Beckworth: Yeah. After you wrote that post, i went and bought some more. In fact, I have a complete set of notes from about 2006. What you begin to see is, they have notes that are similar in size to ours in the US, and then in 2007, 2008, you see this series of new notes that get larger and larger and larger, until they hit the 100 trillion dollar notes. My goal is to actually frame those at some point and put them on my wall. It's a really fascinating collection of notes. But I think even probably more fascinating is how folks just kind of, on their own, turned to a new currency. Well, they were using the dollar, but they kind of spontaneously turned to the dollar.

Beckworth: This is kind of on a tangent. I was going to come to this later with you, talking about currency in the US, getting rid of currency. Maybe we'll come back to that.
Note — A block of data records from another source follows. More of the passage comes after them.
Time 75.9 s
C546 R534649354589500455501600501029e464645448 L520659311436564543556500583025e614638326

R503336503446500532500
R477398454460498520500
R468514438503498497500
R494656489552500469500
One of the drawbacks of Ken Rogoff's proposal ... Ken Rogoff wants to eliminate physical currency in the US, but one of the drawbacks, and maybe this is not our concern and we shouldn't worry about the Federal Reserve, are countries like Zimbabwe, that use our currency, countries like Panama, Ecuador, El Salvador that rely on it. In large parts of Latin America, they still are unofficially dollarized. The US dollar provides for them a stable medium of exchange. I know there's great arguments for getting rid of cash and going below zero percent, but I do see that as one of the drawbacks, is places like Zimbabwe would have to look for something else.

Koning: Yeah, undoubtedly. I would say that Rogoff doesn't actually want to get rid of cash. He just wants to get rid of large denomination notes. That being said, one of the costs of dollarizing is the cost of getting all the dollars over, the shipping costs, et cetera. If you get rid of the 100s, that increases the cost of shipping notes from the US or Europe to Zimbabwe, right?

Beckworth: Yep.

Koning: If you can only bring in fives or tens, it doubles, triples your cost. If you're a country that's suffering through a hyperinflation, the more expensive the cost to dollarize, the longer your hyperinflation is going to be drawn out, before dollarization becomes justified. So yeah, if you get rid of the high denomination notes, definitely countries like Zimbabwe suffer. Countries that haven't dollarized but might dollarize in the future will suffer. All of those people in charge of monetary systems for would-be hyperinflation, without $100 bills, they're probably less disciplined because that makes dollarization less of a possibility.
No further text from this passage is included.